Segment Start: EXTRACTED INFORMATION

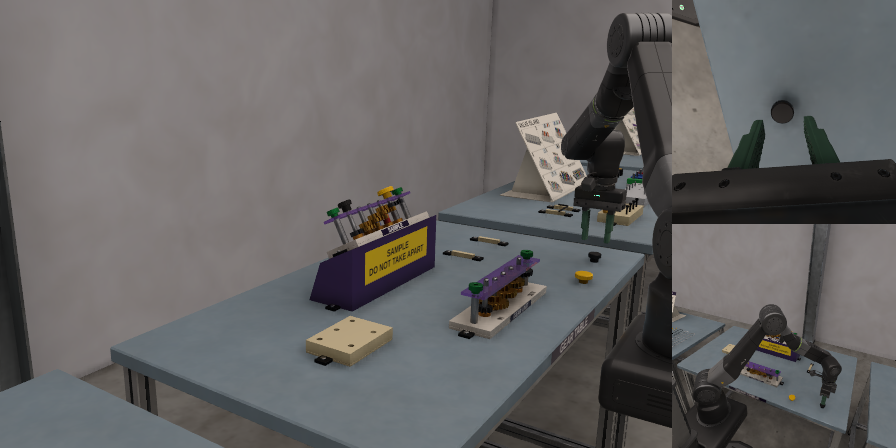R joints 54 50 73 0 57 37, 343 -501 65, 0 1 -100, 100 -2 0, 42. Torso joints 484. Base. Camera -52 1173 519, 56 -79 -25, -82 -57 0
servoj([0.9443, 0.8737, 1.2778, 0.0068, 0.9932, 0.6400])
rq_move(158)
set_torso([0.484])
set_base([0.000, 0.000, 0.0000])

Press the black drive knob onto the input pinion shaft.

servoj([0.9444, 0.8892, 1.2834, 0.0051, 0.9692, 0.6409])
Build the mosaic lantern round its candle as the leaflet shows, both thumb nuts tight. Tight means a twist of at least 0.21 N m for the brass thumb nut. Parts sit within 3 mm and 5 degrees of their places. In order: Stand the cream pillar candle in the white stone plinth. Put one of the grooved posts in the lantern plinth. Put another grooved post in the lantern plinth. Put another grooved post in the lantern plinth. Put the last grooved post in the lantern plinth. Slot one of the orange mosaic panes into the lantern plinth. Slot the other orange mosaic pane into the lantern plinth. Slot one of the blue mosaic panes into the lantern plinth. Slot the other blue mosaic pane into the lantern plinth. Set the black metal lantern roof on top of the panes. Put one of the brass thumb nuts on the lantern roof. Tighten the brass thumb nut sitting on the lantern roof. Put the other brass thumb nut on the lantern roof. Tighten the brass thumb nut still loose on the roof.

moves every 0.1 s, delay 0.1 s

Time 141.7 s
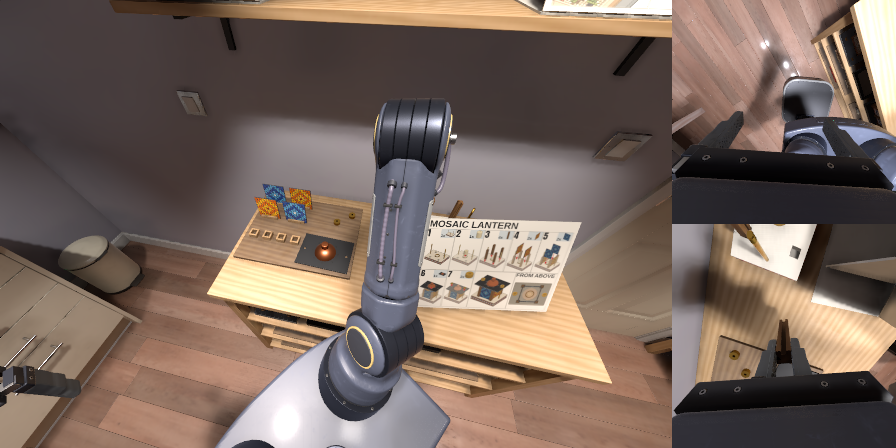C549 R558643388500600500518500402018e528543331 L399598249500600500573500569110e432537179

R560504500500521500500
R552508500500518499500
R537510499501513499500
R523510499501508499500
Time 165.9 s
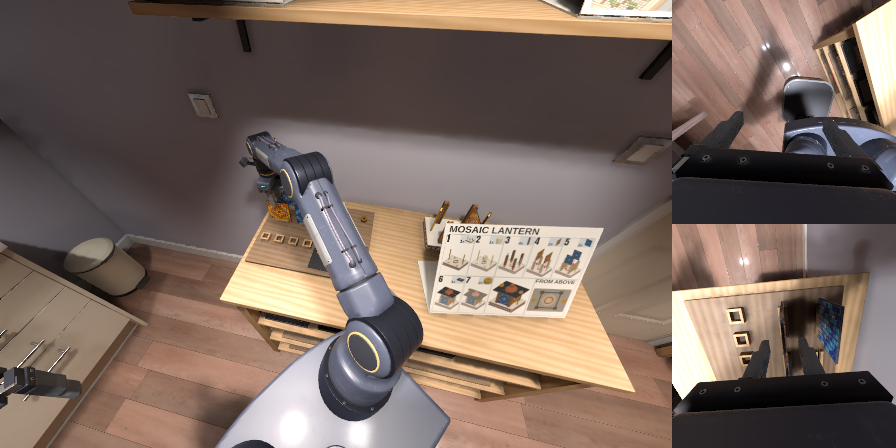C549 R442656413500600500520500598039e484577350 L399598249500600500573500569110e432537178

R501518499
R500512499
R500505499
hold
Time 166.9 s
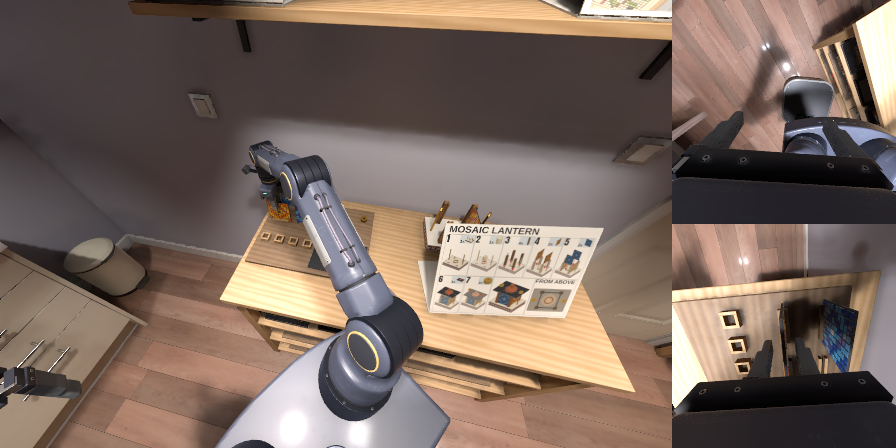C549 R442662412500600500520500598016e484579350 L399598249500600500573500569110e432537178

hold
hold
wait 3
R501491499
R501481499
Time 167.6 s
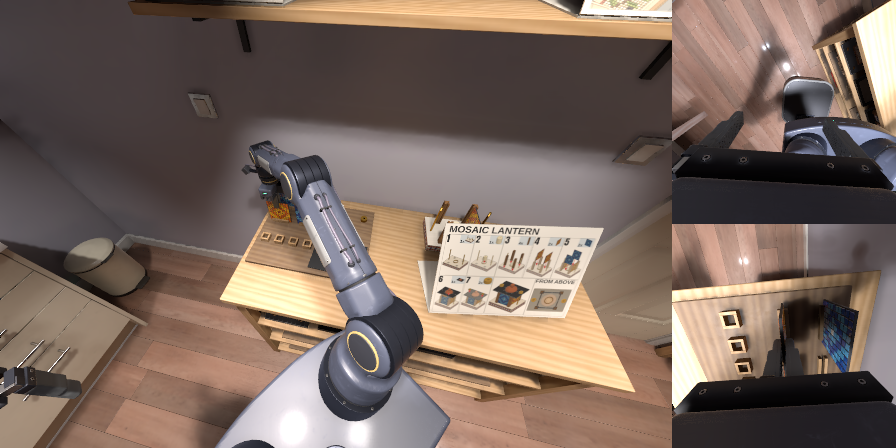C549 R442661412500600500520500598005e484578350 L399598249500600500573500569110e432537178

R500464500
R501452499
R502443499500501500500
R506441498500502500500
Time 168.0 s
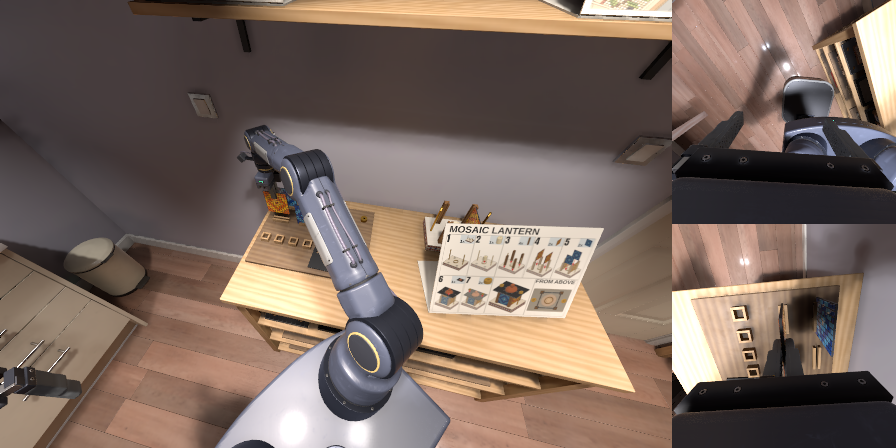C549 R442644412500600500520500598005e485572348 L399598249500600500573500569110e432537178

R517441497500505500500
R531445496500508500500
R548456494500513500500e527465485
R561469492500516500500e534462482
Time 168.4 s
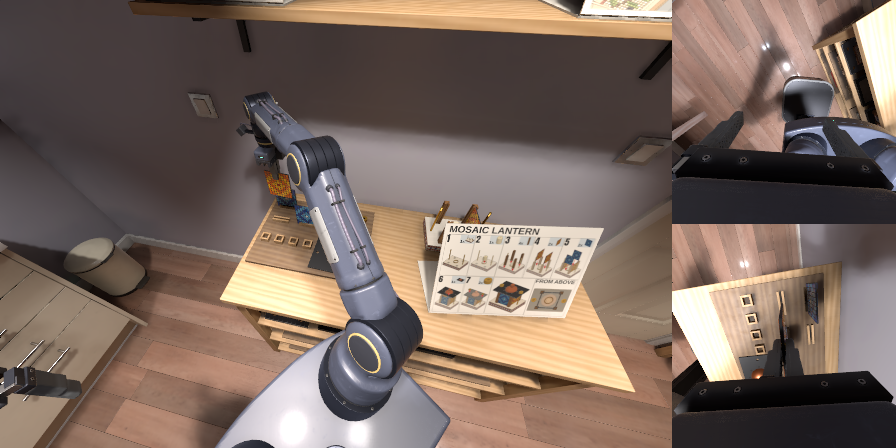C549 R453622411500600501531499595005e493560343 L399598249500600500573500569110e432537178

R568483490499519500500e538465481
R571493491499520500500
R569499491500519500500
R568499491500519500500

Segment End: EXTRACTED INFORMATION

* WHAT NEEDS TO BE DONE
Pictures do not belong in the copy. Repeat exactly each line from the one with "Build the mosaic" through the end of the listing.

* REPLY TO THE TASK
Build the mosaic lantern round its candle as the leaflet shows, both thumb nuts tight. Tight means a twist of at least 0.21 N m for the brass thumb nut. Parts sit within 3 mm and 5 degrees of their places. In order: Stand the cream pillar candle in the white stone plinth. Put one of the grooved posts in the lantern plinth. Put another grooved post in the lantern plinth. Put another grooved post in the lantern plinth. Put the last grooved post in the lantern plinth. Slot one of the orange mosaic panes into the lantern plinth. Slot the other orange mosaic pane into the lantern plinth. Slot one of the blue mosaic panes into the lantern plinth. Slot the other blue mosaic pane into the lantern plinth. Set the black metal lantern roof on top of the panes. Put one of the brass thumb nuts on the lantern roof. Tighten the brass thumb nut sitting on the lantern roof. Put the other brass thumb nut on the lantern roof. Tighten the brass thumb nut still loose on the roof.

moves every 0.1 s, delay 0.1 s

Time 141.7 s
C549 R558643388500600500518500402018e528543331 L399598249500600500573500569110e432537179

R560504500500521500500
R552508500500518499500
R537510499501513499500
R523510499501508499500
Time 165.9 s
C549 R442656413500600500520500598039e484577350 L399598249500600500573500569110e432537178

R501518499
R500512499
R500505499
hold
Time 166.9 s
C549 R442662412500600500520500598016e484579350 L399598249500600500573500569110e432537178

hold
hold
wait 3
R501491499
R501481499
Time 167.6 s
C549 R442661412500600500520500598005e484578350 L399598249500600500573500569110e432537178

R500464500
R501452499
R502443499500501500500
R506441498500502500500
Time 168.0 s
C549 R442644412500600500520500598005e485572348 L399598249500600500573500569110e432537178

R517441497500505500500
R531445496500508500500
R548456494500513500500e527465485
R561469492500516500500e534462482
Time 168.4 s
C549 R453622411500600501531499595005e493560343 L399598249500600500573500569110e432537178

R568483490499519500500e538465481
R571493491499520500500
R569499491500519500500
R568499491500519500500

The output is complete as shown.